Thesis Organization - 利用資訊隱藏技術在PDF檔案上做秘密傳輸、驗證及分享之研究

Chapter 1 Introduction

1.5 Thesis Organization

In the remainder of this thesis, a review of related works about data hiding, secret sharing, and the PDF standard is described in Chapter 2. In Chapter 3, the proposed method for secret transmission is described. In Chapter 4, the proposed secret authentication method for fidelity verification in PDF documents is described. In Chapter 5, the proposed secret sharing method for PDF documents based on the proposed data hiding techniques is described. Finally, conclusions and some suggestions for future works are given in Chapter 6.

Chapter 2 Review of PDF Standard and Survey of Related Works

2.1 Introduction

Since we use PDF files as cover media to implement the data hiding techniques which we proposed in this study, we need to know the framework of the PDF first. A review of the PDF standard will be described in Section 2.2.

In Section 2.3, a review of existing techniques for data hiding in PDF files will be described, and then a review of existing techniques for secret sharing is presented in Section 2.4.

2.2 Review of PDF Standard

2.2.1 Overview

The Adobe portable document format (PDF) is a file format of the Adobe®

Acrobat® family of products [1]. The contents in PDF files are described by a context-free grammar which is modified from PostScript®. PDF is a file format for representing documents in a manner independent of the application software, hardware, and operating systems used to create them and of the output device on which they are to be displayed or printed.

The basic elements in the PDF are objects.
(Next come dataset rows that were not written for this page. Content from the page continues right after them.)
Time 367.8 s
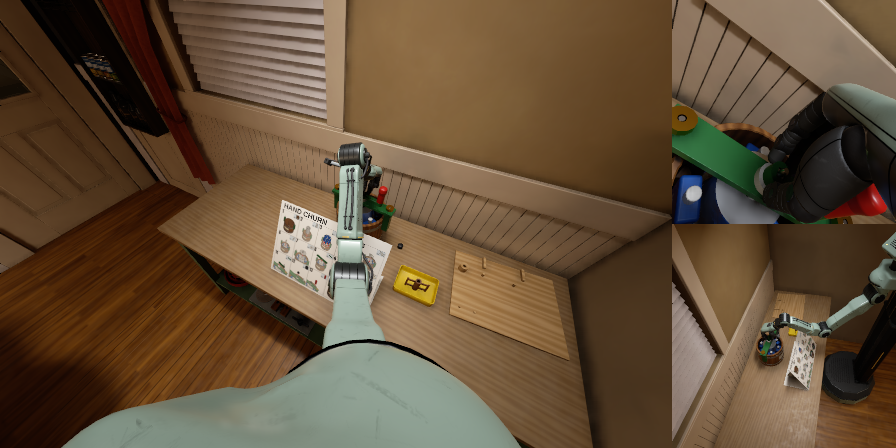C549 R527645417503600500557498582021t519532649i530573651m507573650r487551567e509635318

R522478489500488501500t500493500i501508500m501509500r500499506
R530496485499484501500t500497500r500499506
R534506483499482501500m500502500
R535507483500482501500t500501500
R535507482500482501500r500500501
A PDF document consists of a

collection of objects that together describe the appearance of one or more pages of the PDF. A document’s pages can contain any combination of text, graphics, and images.
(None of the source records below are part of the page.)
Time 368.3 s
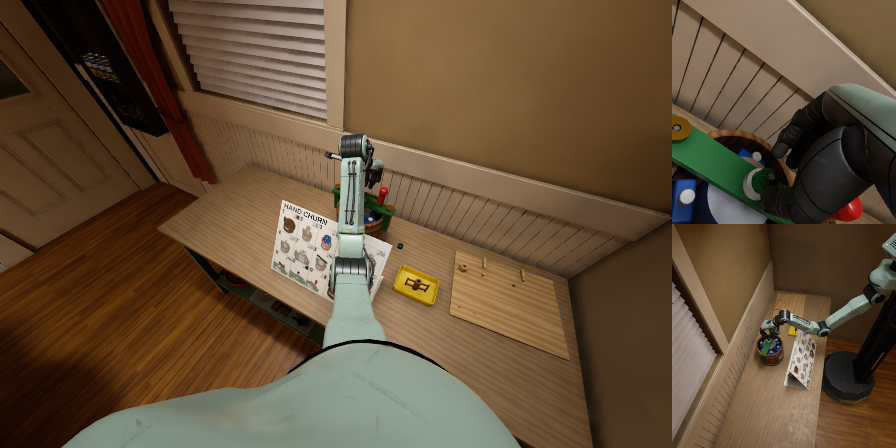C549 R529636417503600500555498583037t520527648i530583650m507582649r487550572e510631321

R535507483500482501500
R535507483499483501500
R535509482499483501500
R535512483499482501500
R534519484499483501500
A page’s appearance is described by a PDF content stream, which contains a sequence of graphics objects to be painted on the page.
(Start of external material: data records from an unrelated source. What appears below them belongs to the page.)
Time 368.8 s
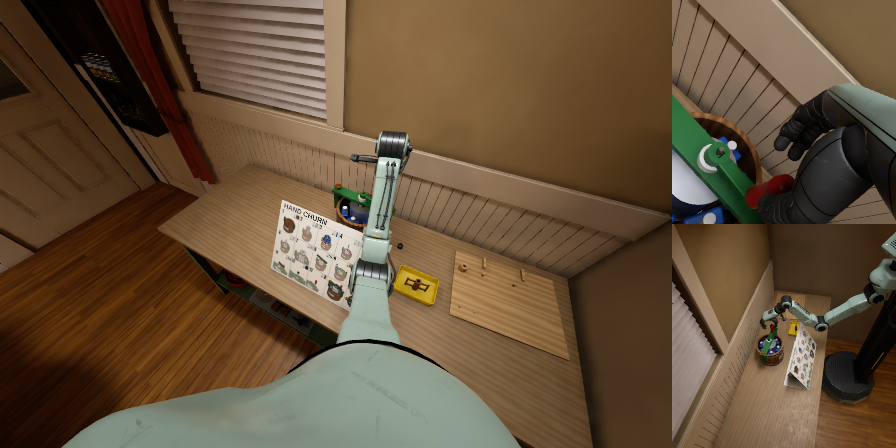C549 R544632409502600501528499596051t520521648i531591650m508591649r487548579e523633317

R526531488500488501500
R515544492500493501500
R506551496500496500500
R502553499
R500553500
2.2.2 Basic Types of Objects

A PDF document is a data structure composed from a small set of basic types of data objects. Objects may be labeled so that they can be referred to by other objects. A labeled object is called an indirect object. PDF supports eight basic types of objects:

Boolean values, integer and real numbers, strings, names, arrays, dictionaries, streams, and the null object. Each object type and the indirect object are briefly described below.

1. Boolean Objects

The PDF provides boolean objects identified by the keywords true and false.

2. Numeric Objects

The PDF provides two types of numeric objects: integer and real. The range and precision of numbers are limited by the internal representations used in the computer on which the PDF consumer application is running. For example, 17, +99, −3. 18.9, −.005, 0.0, and 5. are all numeric objects.

3. String Objects

A string object consists of a series of bytes — unsigned integer values in the range 0 to 255. The length of a string may be subject to implementation limits. String objects can be written in two ways:

(1) As a sequence of literal characters enclosed in parentheses ( ). For example: (This is a string).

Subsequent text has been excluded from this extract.